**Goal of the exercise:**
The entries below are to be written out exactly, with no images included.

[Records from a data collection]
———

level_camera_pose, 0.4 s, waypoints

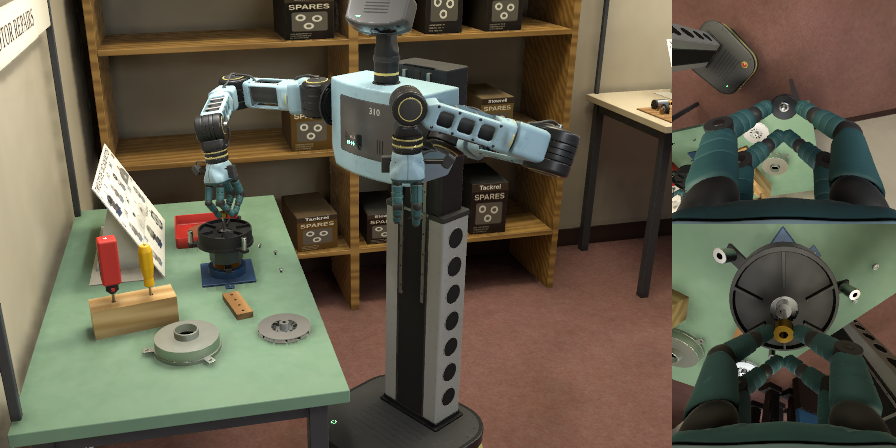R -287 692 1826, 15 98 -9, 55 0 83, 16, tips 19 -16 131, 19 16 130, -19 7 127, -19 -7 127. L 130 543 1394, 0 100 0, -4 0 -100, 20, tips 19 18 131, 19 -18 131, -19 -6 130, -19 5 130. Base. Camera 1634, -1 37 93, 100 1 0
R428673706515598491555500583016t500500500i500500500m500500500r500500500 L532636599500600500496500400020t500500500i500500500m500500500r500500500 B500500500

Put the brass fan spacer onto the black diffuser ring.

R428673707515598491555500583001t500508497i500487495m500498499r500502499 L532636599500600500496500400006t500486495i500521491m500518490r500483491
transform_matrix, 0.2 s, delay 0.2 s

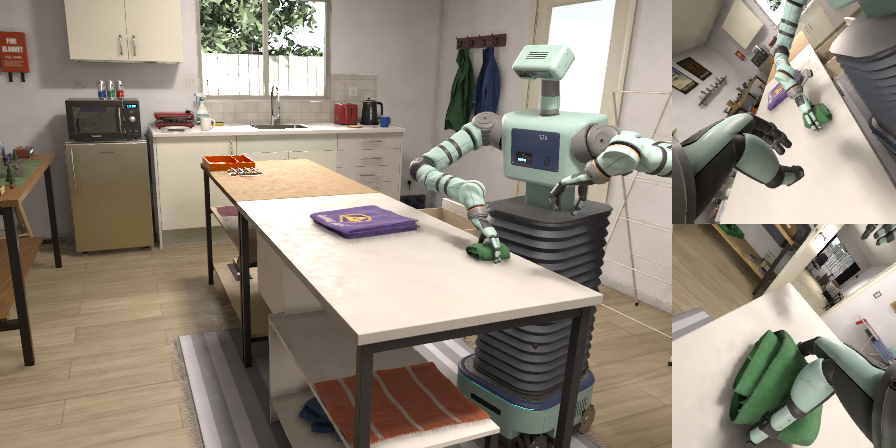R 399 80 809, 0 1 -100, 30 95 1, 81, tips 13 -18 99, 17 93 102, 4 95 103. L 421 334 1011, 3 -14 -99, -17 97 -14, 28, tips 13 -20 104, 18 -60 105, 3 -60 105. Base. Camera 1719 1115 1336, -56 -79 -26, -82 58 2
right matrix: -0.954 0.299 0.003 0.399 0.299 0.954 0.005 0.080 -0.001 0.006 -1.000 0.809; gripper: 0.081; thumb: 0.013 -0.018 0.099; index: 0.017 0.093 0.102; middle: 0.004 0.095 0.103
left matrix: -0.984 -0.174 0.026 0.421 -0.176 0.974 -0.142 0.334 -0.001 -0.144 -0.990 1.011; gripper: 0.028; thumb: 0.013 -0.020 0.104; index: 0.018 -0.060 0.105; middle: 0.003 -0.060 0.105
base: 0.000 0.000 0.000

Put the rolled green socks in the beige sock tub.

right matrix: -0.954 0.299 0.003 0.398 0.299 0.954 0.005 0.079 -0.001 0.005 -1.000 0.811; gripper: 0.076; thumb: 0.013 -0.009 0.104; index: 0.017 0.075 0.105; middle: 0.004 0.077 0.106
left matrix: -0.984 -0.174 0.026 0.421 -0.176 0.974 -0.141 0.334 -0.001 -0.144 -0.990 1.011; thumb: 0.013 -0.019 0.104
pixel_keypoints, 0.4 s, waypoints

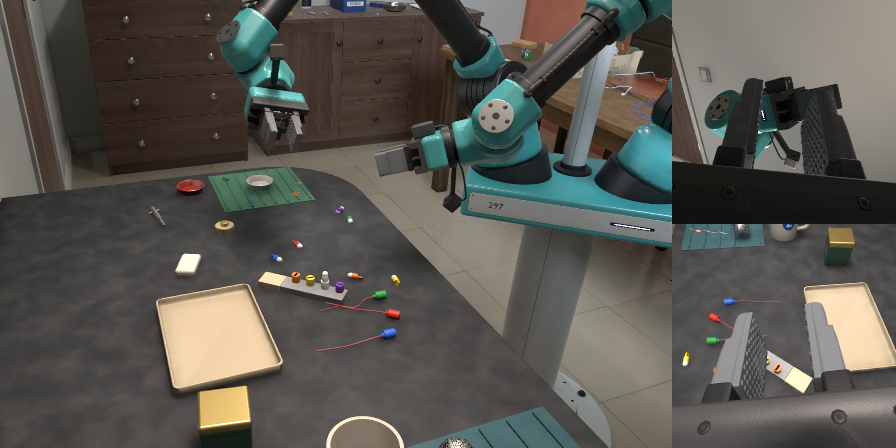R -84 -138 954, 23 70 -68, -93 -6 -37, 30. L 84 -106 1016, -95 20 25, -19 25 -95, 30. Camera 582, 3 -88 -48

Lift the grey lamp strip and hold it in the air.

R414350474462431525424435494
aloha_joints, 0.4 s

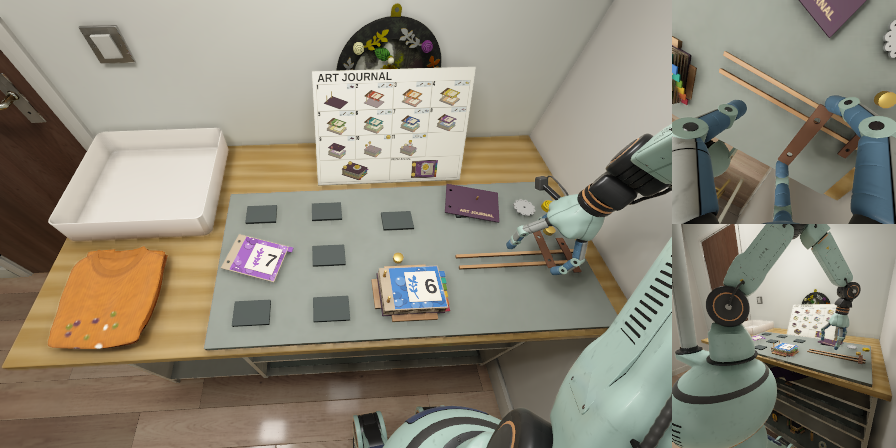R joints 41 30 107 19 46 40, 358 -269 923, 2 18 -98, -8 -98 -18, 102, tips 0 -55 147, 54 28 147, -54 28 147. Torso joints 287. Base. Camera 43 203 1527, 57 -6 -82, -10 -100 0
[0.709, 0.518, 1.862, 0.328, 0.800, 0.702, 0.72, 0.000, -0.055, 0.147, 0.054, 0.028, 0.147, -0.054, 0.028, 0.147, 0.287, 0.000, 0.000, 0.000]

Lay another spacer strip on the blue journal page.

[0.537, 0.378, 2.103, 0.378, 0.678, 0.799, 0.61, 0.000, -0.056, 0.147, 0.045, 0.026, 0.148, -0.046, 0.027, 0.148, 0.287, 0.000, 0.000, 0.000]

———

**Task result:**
level_camera_pose, 0.4 s, waypoints

R -287 692 1826, 15 98 -9, 55 0 83, 16, tips 19 -16 131, 19 16 130, -19 7 127, -19 -7 127. L 130 543 1394, 0 100 0, -4 0 -100, 20, tips 19 18 131, 19 -18 131, -19 -6 130, -19 5 130. Base. Camera 1634, -1 37 93, 100 1 0
R428673706515598491555500583016t500500500i500500500m500500500r500500500 L532636599500600500496500400020t500500500i500500500m500500500r500500500 B500500500

Put the brass fan spacer onto the black diffuser ring.

R428673707515598491555500583001t500508497i500487495m500498499r500502499 L532636599500600500496500400006t500486495i500521491m500518490r500483491
transform_matrix, 0.2 s, delay 0.2 s

R 399 80 809, 0 1 -100, 30 95 1, 81, tips 13 -18 99, 17 93 102, 4 95 103. L 421 334 1011, 3 -14 -99, -17 97 -14, 28, tips 13 -20 104, 18 -60 105, 3 -60 105. Base. Camera 1719 1115 1336, -56 -79 -26, -82 58 2
right matrix: -0.954 0.299 0.003 0.399 0.299 0.954 0.005 0.080 -0.001 0.006 -1.000 0.809; gripper: 0.081; thumb: 0.013 -0.018 0.099; index: 0.017 0.093 0.102; middle: 0.004 0.095 0.103
left matrix: -0.984 -0.174 0.026 0.421 -0.176 0.974 -0.142 0.334 -0.001 -0.144 -0.990 1.011; gripper: 0.028; thumb: 0.013 -0.020 0.104; index: 0.018 -0.060 0.105; middle: 0.003 -0.060 0.105
base: 0.000 0.000 0.000

Put the rolled green socks in the beige sock tub.

right matrix: -0.954 0.299 0.003 0.398 0.299 0.954 0.005 0.079 -0.001 0.005 -1.000 0.811; gripper: 0.076; thumb: 0.013 -0.009 0.104; index: 0.017 0.075 0.105; middle: 0.004 0.077 0.106
left matrix: -0.984 -0.174 0.026 0.421 -0.176 0.974 -0.141 0.334 -0.001 -0.144 -0.990 1.011; thumb: 0.013 -0.019 0.104
pixel_keypoints, 0.4 s, waypoints

R -84 -138 954, 23 70 -68, -93 -6 -37, 30. L 84 -106 1016, -95 20 25, -19 25 -95, 30. Camera 582, 3 -88 -48

Lift the grey lamp strip and hold it in the air.

R414350474462431525424435494
aloha_joints, 0.4 s

R joints 41 30 107 19 46 40, 358 -269 923, 2 18 -98, -8 -98 -18, 102, tips 0 -55 147, 54 28 147, -54 28 147. Torso joints 287. Base. Camera 43 203 1527, 57 -6 -82, -10 -100 0
[0.709, 0.518, 1.862, 0.328, 0.800, 0.702, 0.72, 0.000, -0.055, 0.147, 0.054, 0.028, 0.147, -0.054, 0.028, 0.147, 0.287, 0.000, 0.000, 0.000]

Lay another spacer strip on the blue journal page.

[0.537, 0.378, 2.103, 0.378, 0.678, 0.799, 0.61, 0.000, -0.056, 0.147, 0.045, 0.026, 0.148, -0.046, 0.027, 0.148, 0.287, 0.000, 0.000, 0.000]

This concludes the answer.